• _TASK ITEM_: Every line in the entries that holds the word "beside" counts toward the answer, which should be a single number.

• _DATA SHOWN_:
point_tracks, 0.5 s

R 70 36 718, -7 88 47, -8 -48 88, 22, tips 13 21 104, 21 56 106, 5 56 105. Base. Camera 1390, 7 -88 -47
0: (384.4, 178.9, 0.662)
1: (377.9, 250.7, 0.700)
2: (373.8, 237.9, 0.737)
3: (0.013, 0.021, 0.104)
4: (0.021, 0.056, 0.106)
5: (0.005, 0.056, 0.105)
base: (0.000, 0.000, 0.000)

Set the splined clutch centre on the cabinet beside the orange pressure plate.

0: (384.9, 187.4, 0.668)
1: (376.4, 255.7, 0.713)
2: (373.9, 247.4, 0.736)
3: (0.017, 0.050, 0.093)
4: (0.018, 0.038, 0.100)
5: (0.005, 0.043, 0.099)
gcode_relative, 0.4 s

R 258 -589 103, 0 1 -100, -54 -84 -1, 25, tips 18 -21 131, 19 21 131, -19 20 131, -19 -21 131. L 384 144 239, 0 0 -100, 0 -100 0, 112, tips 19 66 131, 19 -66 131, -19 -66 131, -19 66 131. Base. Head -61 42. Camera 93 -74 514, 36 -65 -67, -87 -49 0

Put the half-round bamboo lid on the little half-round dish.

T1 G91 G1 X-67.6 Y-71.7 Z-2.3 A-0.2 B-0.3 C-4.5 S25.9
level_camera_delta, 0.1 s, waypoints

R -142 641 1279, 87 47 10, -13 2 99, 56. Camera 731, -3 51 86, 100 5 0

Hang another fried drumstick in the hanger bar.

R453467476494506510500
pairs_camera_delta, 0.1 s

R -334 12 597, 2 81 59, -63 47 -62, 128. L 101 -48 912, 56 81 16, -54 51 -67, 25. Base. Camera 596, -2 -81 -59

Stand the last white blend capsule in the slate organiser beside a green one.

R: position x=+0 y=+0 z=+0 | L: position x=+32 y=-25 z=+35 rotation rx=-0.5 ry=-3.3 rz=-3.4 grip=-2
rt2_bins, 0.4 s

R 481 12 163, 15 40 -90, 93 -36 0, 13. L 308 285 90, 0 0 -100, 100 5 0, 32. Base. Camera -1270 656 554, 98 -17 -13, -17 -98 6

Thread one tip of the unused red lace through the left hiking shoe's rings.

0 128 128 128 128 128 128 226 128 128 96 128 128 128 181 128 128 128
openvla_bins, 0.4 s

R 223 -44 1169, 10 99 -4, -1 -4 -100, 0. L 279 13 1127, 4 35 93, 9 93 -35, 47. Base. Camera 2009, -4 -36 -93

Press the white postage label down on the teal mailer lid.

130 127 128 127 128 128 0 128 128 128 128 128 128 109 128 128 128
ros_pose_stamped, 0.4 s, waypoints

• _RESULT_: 2